Como recordava Francisco, cuja voz ainda ressoa: “O grande inimigo da espiritualidade não é o ateísmo, mas o mundanismo espiritual, que se disfarça de religiosidade e vive da aparência, sem tocar a carne sofredora de Cristo nos irmãos” (Gaudete et Exsultate, 37).
A unidade pela qual Jesus ora não é mera uniformidade doutrinal, mas uma sinfonia de vozes que se harmonizam no Espírito. Trata-se de um corpo de muitos membros (cf. 1Cor 12,12-27), de uma Igreja em saída (cf. EG 20), que rompe com os esquemas de poder e faz da mesa comum o lugar da revelação pascal. A mesa é sempre lugar de encontro, de perdão, de partilha – como em Emaús (cf. Lc 24,30-32), como nas comunidades primitivas (cf. At 2,42-47), como nas aldeias esquecidas do Brasil profundo. A oração de Jesus é também denúncia e convocação. Denúncia de um cristianismo sem cruz, sem cruzamento com os dramas humanos. Convocação a uma fé viva, profética, reconciliada com a história, mas inconformada com a injustiça. Fé que não busca a Deus no espetáculo, mas no cotidiano sofrido do povo. Fé que reconhece que o Espírito sopra onde quer (cf. Jo 3,8), inclusive fora dos muros eclesiásticos, nas culturas populares, nos clamores dos oprimidos, nas lutas por libertação.

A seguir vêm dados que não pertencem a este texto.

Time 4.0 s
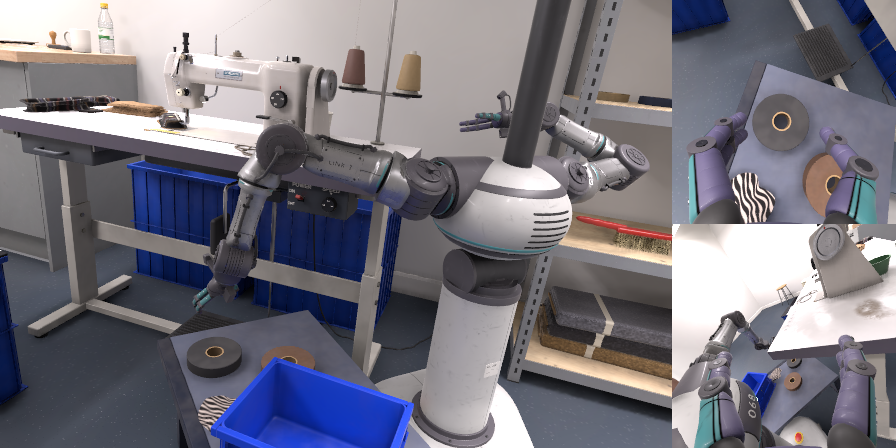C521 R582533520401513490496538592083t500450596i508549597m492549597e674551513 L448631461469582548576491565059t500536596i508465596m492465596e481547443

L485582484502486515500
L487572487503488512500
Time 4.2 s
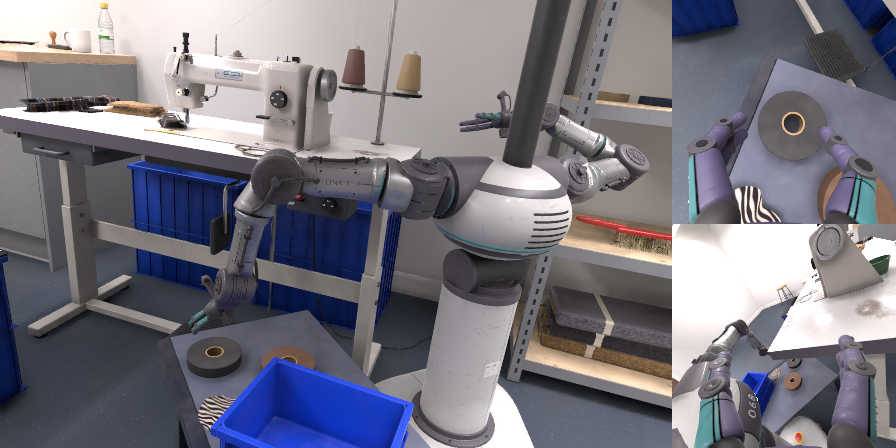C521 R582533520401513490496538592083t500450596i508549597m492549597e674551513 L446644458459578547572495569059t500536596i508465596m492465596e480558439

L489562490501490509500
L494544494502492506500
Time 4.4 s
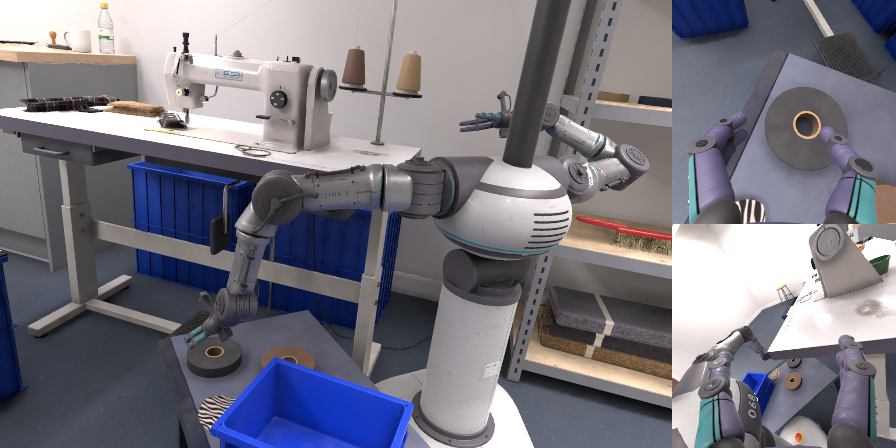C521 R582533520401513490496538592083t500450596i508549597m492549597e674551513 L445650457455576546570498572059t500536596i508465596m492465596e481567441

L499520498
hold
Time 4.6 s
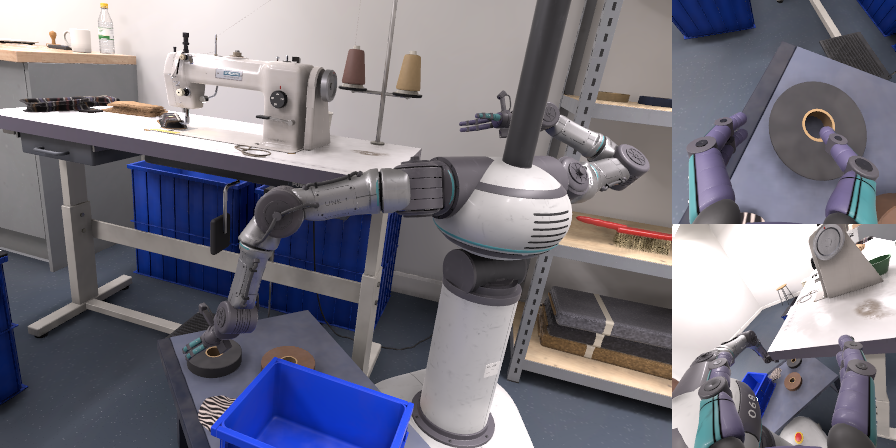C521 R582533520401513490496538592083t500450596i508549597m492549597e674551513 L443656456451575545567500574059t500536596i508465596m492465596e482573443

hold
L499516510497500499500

Que sejamos um. Não por força, mas por graça. Não por doutrina imposta, mas por amor compartilhado. Não por estruturas rígidas, mas pelo Espírito que sopra sobre os ossos ressequidos (cf. Ez 37,1-14) e faz reviver a esperança.

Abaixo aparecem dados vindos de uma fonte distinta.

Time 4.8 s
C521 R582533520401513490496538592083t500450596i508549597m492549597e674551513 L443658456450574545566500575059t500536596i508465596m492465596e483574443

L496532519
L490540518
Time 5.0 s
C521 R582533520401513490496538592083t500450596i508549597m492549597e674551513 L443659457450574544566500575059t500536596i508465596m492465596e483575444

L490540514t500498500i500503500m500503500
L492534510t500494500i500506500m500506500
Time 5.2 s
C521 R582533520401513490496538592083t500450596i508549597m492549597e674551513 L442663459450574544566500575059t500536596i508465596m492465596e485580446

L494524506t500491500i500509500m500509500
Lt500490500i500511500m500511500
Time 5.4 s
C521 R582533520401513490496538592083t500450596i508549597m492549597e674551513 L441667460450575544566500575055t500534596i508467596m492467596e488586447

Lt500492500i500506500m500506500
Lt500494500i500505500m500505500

“Assim como tu me enviaste ao mundo, também eu os enviei ao mundo” (Jo 17,18).
Que essa missão nos consagre como povo santo, em marcha, na contramão da indiferença, unidos na escuta do Verbo, na defesa dos pobres e na santidade que transforma o mundo desde as periferias.
DNonato – Graduado em História, teólogo do cotidiano, Discípulo do Verbo na poeira dos caminhos. Fermento de comunhão na massa sofrida do mundo. Na contramão da indiferença, a favor do Reino.